今回ご来場のお得意様から「遅くなったけど誕生日プレゼントです」と、恐れ多くも頂戴したのは
いつか食べてみたいと思っていたレシピ本を出してる東京のお菓子屋さんの焼き菓子詰め合わせだった。
何てかわいい袋と箱!帰宅していそいそと開けてみれば、
花や動物モチーフやピンクや黄色や緑など彩り豊かではなやかなお菓子達。
ラベルに記載された原材料は彩りクッキーの素材も紫芋やかぼちゃパウダーなど真っ当で、
その上脱酸素剤や保存料を使わないと私が望むところの方針。
決め手はなんといってもおいしいこと。あ~~幸せ~~私ってばお客様にこんなの頂くなんて幸せモノ。

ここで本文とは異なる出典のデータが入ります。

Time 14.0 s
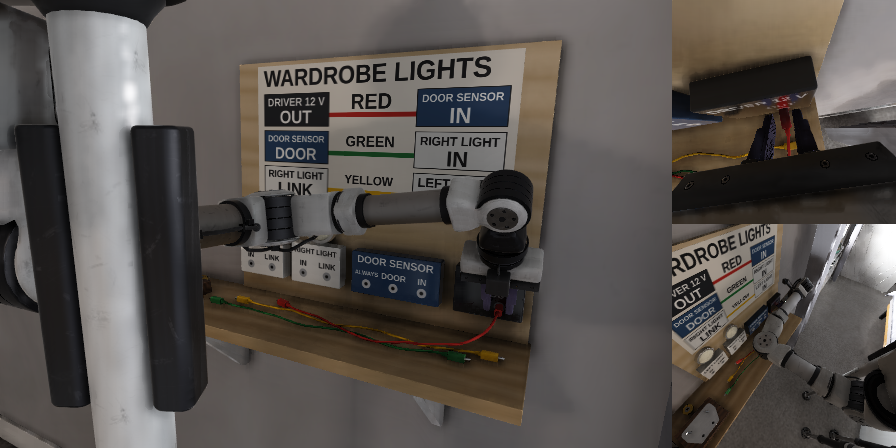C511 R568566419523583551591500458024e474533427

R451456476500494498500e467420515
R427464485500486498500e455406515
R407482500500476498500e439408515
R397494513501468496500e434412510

そいでもって、私の作るモノに欠けてるのはこの「はなやかさ」なんだろうな~
コーヒー片手にぱくぱくむふふとお菓子を頂きながら漠と思った。



「子供が喜んで食べた」と言われると悪い気がしないのはもちろんだが
賛否両論有りきの本音を言えば、子供に食べさせるお菓子は
上手下手問わず母親が手作りするのが一番だというのが私の持論。
願わくば、目の色を変えてケーキバイキングに通う甘いモノ好きな
若い世代の女性でもなく(そう時期は私にもあったけど)
ちょっと年輩の人、大の男の人でも気に入って食べて頂けるような、
そういうスイーツを作ることが出来ればいいなと
見た目のかわいさやはなやかさは最も後回しになりがちな要素だったけれど
今回お客様に頂いたお菓子を見て食べて見た目が嬉しいのって食べても嬉しいなと素朴に思った。
百花繚乱、ありとあらゆるスイーツがどこかしこのお店にも並びネットでも手に入る今の時代。
本質有りきの上で何を目指すか、どうありたいか少しずつ磨きながら追い求めていきたい。